M. [Z] réclame des dommages et intérêts sur le fondement de l’article L. 8223-1 du Code du travail, soutenant que la société Elan s’est soustraite au paiement de la majoration des heures supplémentaires.

L’article L. 8223-1 dispose que :

 » En cas de rupture de la relation de travail, le salarié auquel un employeur a eu recours dans les conditions de l’article L. 8221-3 a droit à une indemnité forfaitaire égale à six mois de salaire. »

Cependant, l’absence de paiement de la seule majoration des heures supplémentaires n’est pas suffisante à caractériser une intention de dissimuler des heures de travail.

Le jugement qui a débouté M. [Z] de cette demande sera donc confirmé.

Sur la demande de dommages-intérêts pour exécution déloyale du contrat de travail

M. [Z] reproche à la société Elan d’avoir fixé des objectifs non réalisables et de ne pas avoir payé la majoration de ses heures supplémentaires.

L’article L. 1222-1 du Code du travail impose à l’employeur d’exécuter le contrat de bonne foi.

La preuve de l’exécution déloyale doit être rapportée par le salarié.

M. [Z] ne prouve pas de préjudice consécutif à une faute de l’employeur.

Il n’apporte pas d’éléments justifiant le préjudice qu’il invoque.

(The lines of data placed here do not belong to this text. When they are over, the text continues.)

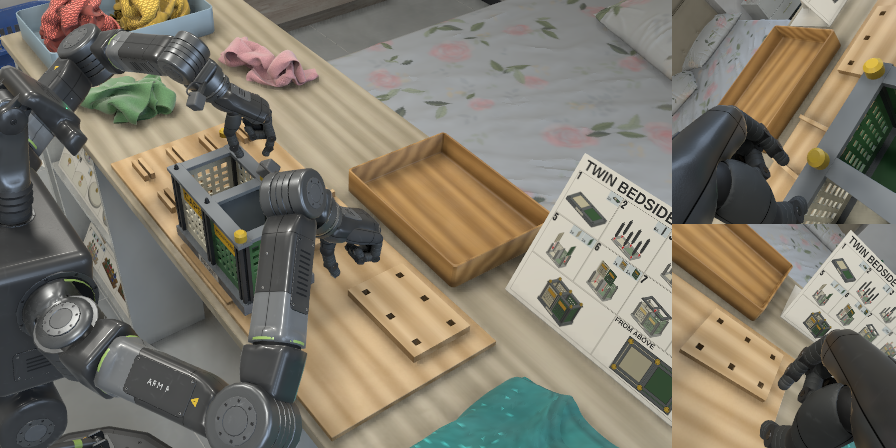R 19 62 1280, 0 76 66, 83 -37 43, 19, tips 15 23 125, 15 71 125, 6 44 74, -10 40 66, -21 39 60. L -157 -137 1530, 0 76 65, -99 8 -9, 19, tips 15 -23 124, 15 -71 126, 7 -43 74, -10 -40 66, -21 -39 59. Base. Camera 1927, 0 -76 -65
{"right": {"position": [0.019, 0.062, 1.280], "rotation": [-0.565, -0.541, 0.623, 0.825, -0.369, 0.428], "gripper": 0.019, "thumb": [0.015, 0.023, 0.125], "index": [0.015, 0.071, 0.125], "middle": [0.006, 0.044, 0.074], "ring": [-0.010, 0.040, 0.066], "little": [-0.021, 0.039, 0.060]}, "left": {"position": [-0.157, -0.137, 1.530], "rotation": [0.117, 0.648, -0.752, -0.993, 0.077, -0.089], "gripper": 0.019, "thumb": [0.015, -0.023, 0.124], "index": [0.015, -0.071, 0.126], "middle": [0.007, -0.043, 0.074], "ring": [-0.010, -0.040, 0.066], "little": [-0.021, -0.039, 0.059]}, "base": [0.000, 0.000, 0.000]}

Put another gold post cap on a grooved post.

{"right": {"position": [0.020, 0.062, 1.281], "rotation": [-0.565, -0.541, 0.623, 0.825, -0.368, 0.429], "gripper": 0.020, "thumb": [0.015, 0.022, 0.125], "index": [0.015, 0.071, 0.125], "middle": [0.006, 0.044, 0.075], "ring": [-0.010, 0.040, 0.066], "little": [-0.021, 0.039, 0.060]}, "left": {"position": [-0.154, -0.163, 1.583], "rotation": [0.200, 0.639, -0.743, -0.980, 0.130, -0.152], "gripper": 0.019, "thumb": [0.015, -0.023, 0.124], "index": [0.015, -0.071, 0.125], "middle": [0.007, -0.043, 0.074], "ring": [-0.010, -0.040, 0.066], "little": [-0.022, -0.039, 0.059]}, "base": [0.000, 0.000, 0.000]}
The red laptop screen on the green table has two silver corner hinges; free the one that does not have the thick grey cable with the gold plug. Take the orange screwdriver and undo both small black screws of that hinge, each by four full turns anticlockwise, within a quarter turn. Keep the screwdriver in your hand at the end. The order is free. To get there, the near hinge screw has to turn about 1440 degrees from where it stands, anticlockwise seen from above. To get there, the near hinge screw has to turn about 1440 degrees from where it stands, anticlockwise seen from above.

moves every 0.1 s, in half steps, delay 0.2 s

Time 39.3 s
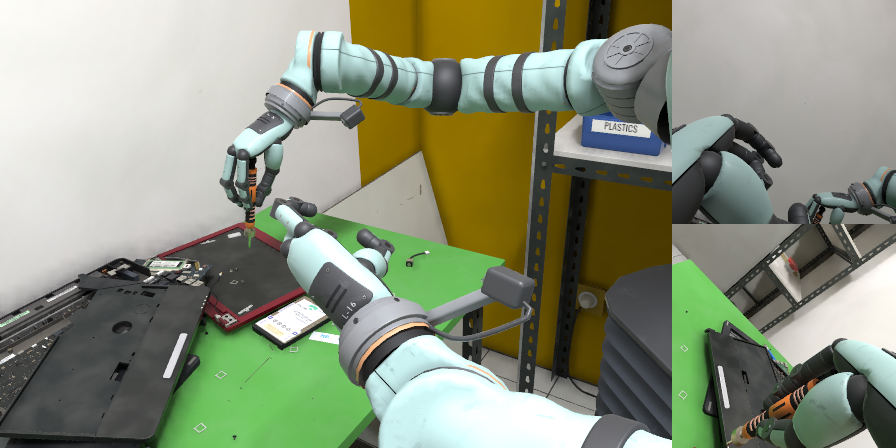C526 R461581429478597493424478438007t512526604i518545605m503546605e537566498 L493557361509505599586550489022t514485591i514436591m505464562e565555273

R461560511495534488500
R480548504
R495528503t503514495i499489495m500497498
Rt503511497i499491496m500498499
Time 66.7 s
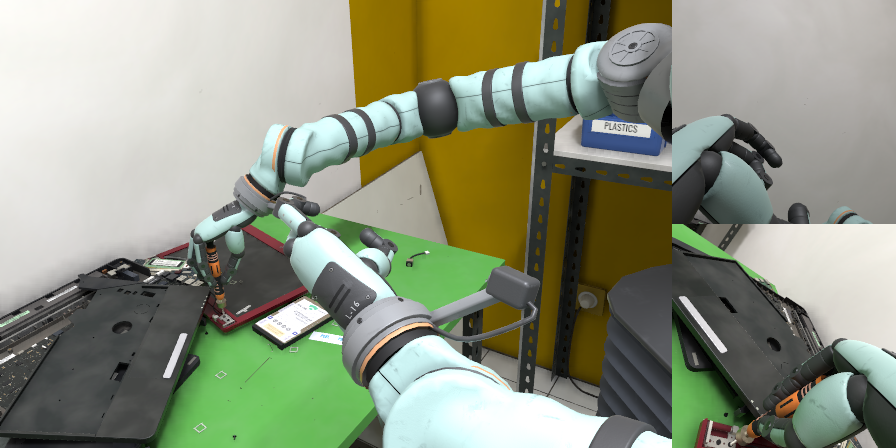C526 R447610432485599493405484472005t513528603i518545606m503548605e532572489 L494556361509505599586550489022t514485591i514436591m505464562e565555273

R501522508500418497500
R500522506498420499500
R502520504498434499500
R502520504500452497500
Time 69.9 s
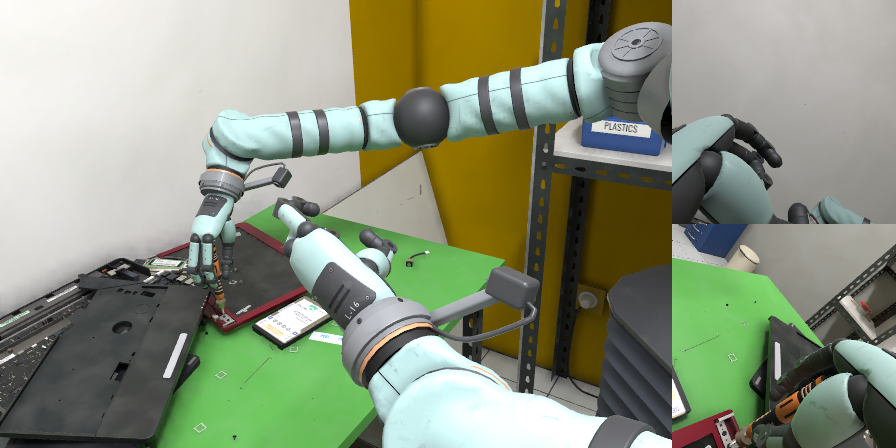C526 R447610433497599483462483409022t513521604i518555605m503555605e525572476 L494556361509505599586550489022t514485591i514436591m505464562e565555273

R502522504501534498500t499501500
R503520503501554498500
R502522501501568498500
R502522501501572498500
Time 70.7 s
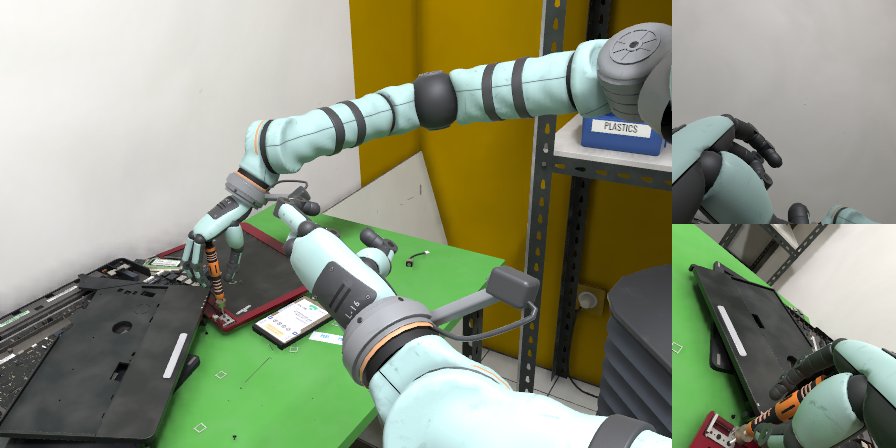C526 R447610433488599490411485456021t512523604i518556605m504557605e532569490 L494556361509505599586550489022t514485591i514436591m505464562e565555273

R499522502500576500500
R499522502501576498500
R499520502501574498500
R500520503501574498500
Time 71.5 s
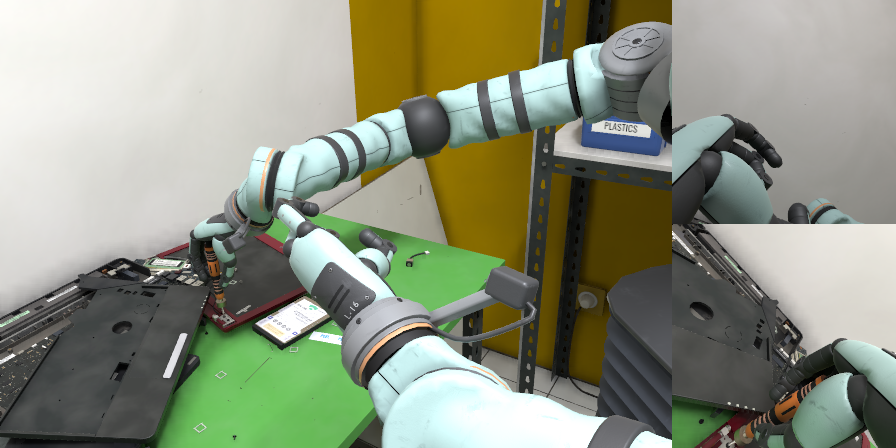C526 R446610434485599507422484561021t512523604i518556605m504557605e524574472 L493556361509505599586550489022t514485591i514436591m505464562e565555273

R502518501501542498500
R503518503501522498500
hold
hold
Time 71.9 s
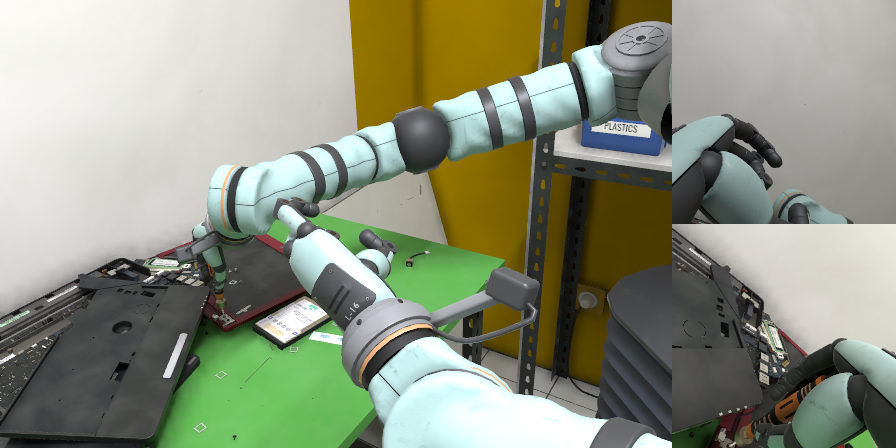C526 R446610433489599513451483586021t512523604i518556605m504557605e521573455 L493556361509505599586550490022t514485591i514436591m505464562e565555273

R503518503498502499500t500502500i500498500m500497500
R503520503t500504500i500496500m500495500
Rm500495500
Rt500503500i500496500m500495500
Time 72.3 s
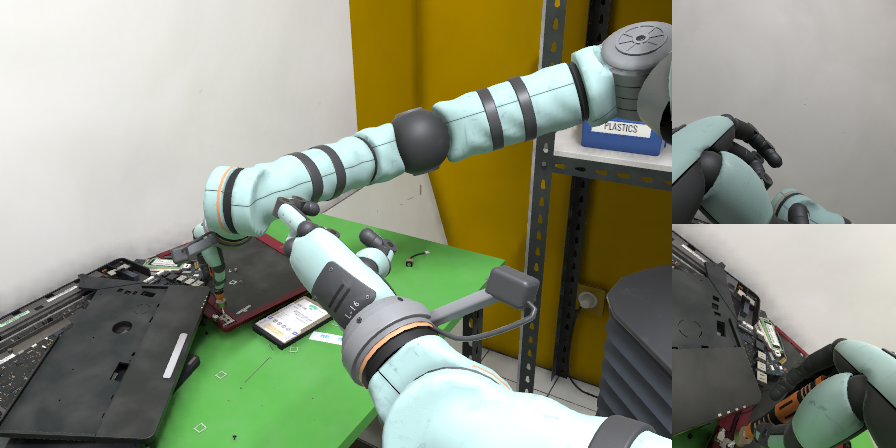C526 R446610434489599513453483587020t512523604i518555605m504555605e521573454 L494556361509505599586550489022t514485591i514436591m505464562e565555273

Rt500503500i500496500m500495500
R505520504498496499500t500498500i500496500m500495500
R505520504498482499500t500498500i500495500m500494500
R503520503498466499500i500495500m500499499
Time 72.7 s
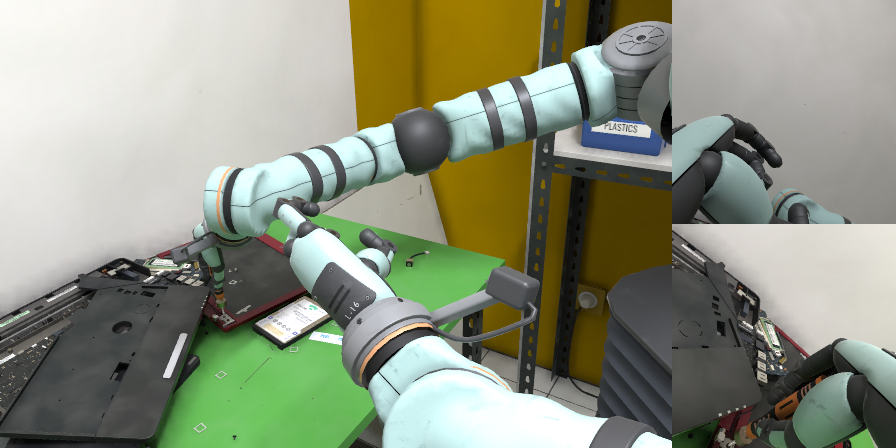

Il y a donc lieu de débouter M. [Z] de sa demande de dommages-intérêts.

Sur la publication de l’arrêt à intervenir

M. [Z] demande la publication de la décision aux portes d’entrée du siège social de la société Elan.

Aucune considération ne justifie d’ordonner une telle publication.

Il y aura donc lieu de débouter M. [Z] de sa demande à ce titre.

Sur les intérêts de retard

Les premiers juges ont correctement assorti les créances salariales des intérêts au taux légal à compter du 19 octobre 2020.

La capitalisation des intérêts doit également être ordonnée dans les conditions de l’article 1343-2 du Code civil.

Sur la remise des documents sociaux

Il sera ordonné à la société Elan de remettre à M. [Z] les documents sociaux conformes au présent arrêt dans un délai de 30 jours suivant la signification de l’arrêt.

Sur les demandes accessoires

Le jugement sera confirmé en ce qu’il a statué sur les dépens et les frais irrépétibles.

La société Elan sera condamnée aux dépens d’appel.

L’équité ne recommande pas de faire application des dispositions de l’article 700 du code de procédure civile.